Power BI dataflows are a new, robust, self-service extract, transform, load (ETL) option in the Power BI service. Dataflows allow you to use the Power Query Editor online and leverage your transformational work in a reusable format, both individually and with other people. Currently, you can save dataflows in your Power BI workspaces and your organization’s Azure Data Lake Storage account. When created in Power BI, dataflows are always categorized as analytical dataflows, in contrast to the dataflows created in “Power Apps”, which may be analytical or standard. These are saved in Microsoft’s Dataverse. In this chapter, we cover analytical dataflows created in the Power BI service.
Dataflows help organizations unify data from disparate sources and prepare it for modeling. They provide the familiarity of the Power Query Editor experience using a GUI with M code in the background so that you can create reusable, scalable, and extensible data source solutions for your organization.
Analysts can easily create dataflows using familiar self-service tools. Dataflows are used to ingest, transform, integrate, and enrich big data by defining data source connections, ETL logic, refresh schedules, and more. Power BI dataflows operate with a new model-driven calculation engine based on Microsoft’s Common Data Model in the backend. Power BI dataflows make the process of data preparation more manageable, more deterministic, and less cumbersome for data analysts and report creators alike. In simplistic terms, Power BI dataflows allow analysts and report creators to create a self-service data mart solution with a few clicks.
In this chapter, we will get you started on your Power BI dataflow journey, covering the following topics on the way:
Let’s start by covering the basics to build a strong foundation of knowledge that you can build on in your projects!
Power BI dataflows can be simple or complex depending on your needs—and licensing. Licensing and workspace capacity are key factors in how you can leverage Power BI dataflows. It is important to research your organization’s governance and overall architecture to conform to best practices. Below is a table from the Microsoft documentation that outlines the features and type of Power BI license needed.
Feature |
Power BI |
Store data in Dataverse tables (standard dataflow) |
N/A |
Store data in Azure Data Lake Storage (analytical dataflow) |
Power BI Pro / Power BI Premium |
Store data in customer-provided Azure Data Lake Storage (analytical dataflow; bring your own Azure Data Lake Storage) |
Power BI Pro / Power BI Premium |
The enhanced compute engine (running on Power BI Premium capacity / parallel execution of transforms) |
Power BI Premium |
DirectQuery connection to dataflow |
Power BI Premium |
AI capabilities in Power BI |
Power BI Premium |
Linked entities |
Power BI Premium |
Computed entities (in-storage transformations using M) |
Power BI Premium |
Schedule refresh |
Power BI Pro / Power BI Premium |
Dataflow authoring with Power Query Online |
Power BI Pro / Power BI Premium |
Dataflow management |
Power BI |
Feature |
Power BI |
New connectors |
Power BI Pro / Power BI Premium |
Standardized schema, built-in support for Common Data Model |
Power BI Pro / Power BI Premium |
Dataflow data connector in Power BI Desktop |
Power BI Pro / Power BI Premium |
Dataflow incremental refresh |
Power BI Premium |
For the sake of simplicity, we are giving the basic features with the Power BI Pro license; however, it may be worth a deeper dive into Microsoft’s documentation to truly uncover all the dataflow features and administrative requirements needed to use all the Power BI Premium features (find out more at https://learn.microsoft.com/en-us/power-bi/transform-model/dataflows/dataflows-introduction-self-service).

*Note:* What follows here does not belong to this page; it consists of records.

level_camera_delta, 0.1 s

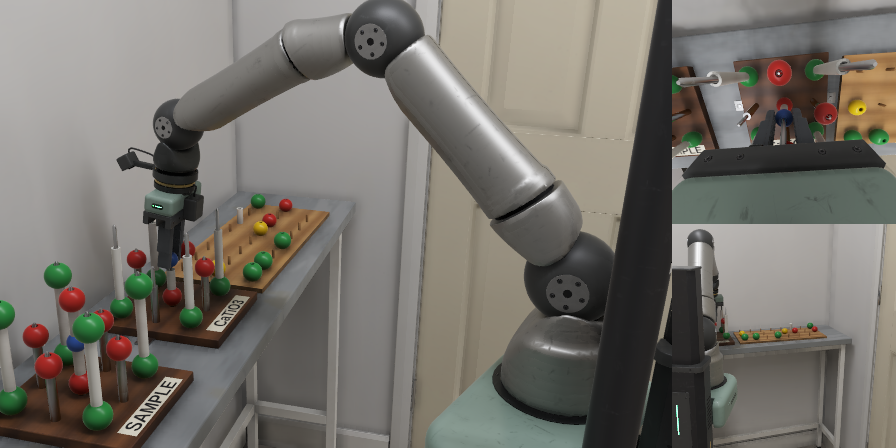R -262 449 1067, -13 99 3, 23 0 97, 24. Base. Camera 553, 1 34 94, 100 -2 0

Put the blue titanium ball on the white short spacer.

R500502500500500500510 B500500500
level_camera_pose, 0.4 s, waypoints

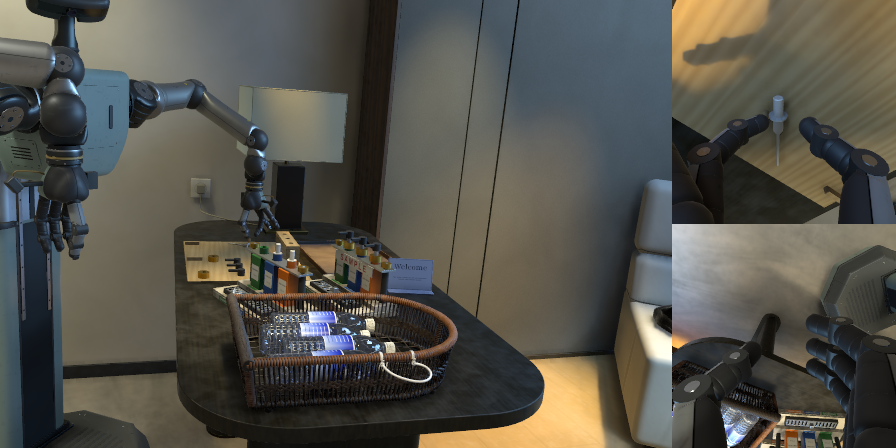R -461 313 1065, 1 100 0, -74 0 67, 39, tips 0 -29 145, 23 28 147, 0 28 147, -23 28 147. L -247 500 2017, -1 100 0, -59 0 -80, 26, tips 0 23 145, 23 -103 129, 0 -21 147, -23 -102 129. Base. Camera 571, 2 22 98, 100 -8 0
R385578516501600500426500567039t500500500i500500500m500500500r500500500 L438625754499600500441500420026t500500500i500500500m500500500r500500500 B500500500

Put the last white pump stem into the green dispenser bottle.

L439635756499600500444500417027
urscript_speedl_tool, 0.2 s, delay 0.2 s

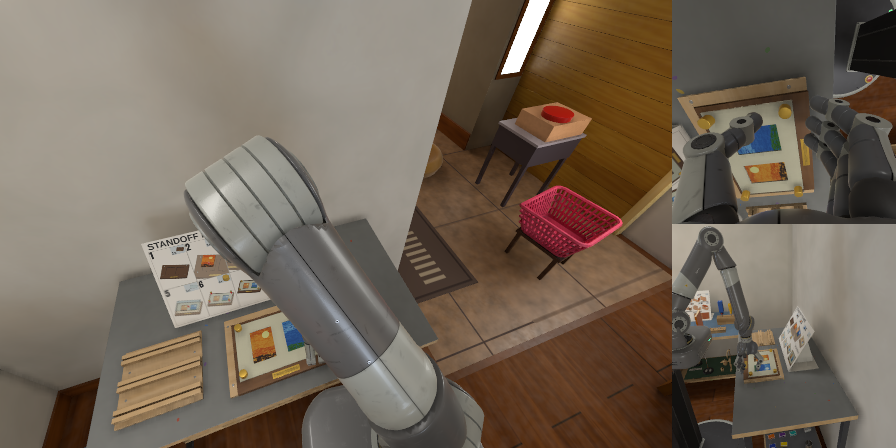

In the next section, we will create a practical, reusable dataflow. But before moving to that step, let’s review the key differences between a dataflow and a datamart, a new preview feature that will soon be generally available.
Datamarts are available as a preview feature with Power BI Premium (capacity or per user), and it is a self-service, no-code solution that allows citizen developers and business report writers to create a relational database through a GUI in the Power BI service. It allows business groups to bypass the barriers of standard development, while still giving developers the ability to query the data and access it through standard developer tools.
Rather than view dataflows and datamarts as totally disparate options that compete, it’s important to recognize that they may work together right now. Microsoft provides the following guidelines for when to use each feature:
This next step in Power BI’s digital revolution is meant to bridge the gap between IT and business report creators who may not have all the skills, but certainly have the need, for the benefits of a relational database. These benefits include creating row-level security, synching refresh schedules, incremental refreshes, and decoupling the data storage from the report package. Datamarts leverage Azure SQL Database for backend storage of the data, and this is in contrast with dataflows, which are stored as flat files in Azure Data Lake Storage Gen2.
Datamarts use a special dataflow that sends data to a fully managed and automatically provisioned Azure SQL database, which then creates a DirectQuery dataset from Azure SQL Database as its source data. This is all done through a single web UI in the Power BI service and exists as one package. It’s suggested that this integrated experience of data modeling and DAX authoring may allow MAC users to more easily leverage Power BI, because it’s all online.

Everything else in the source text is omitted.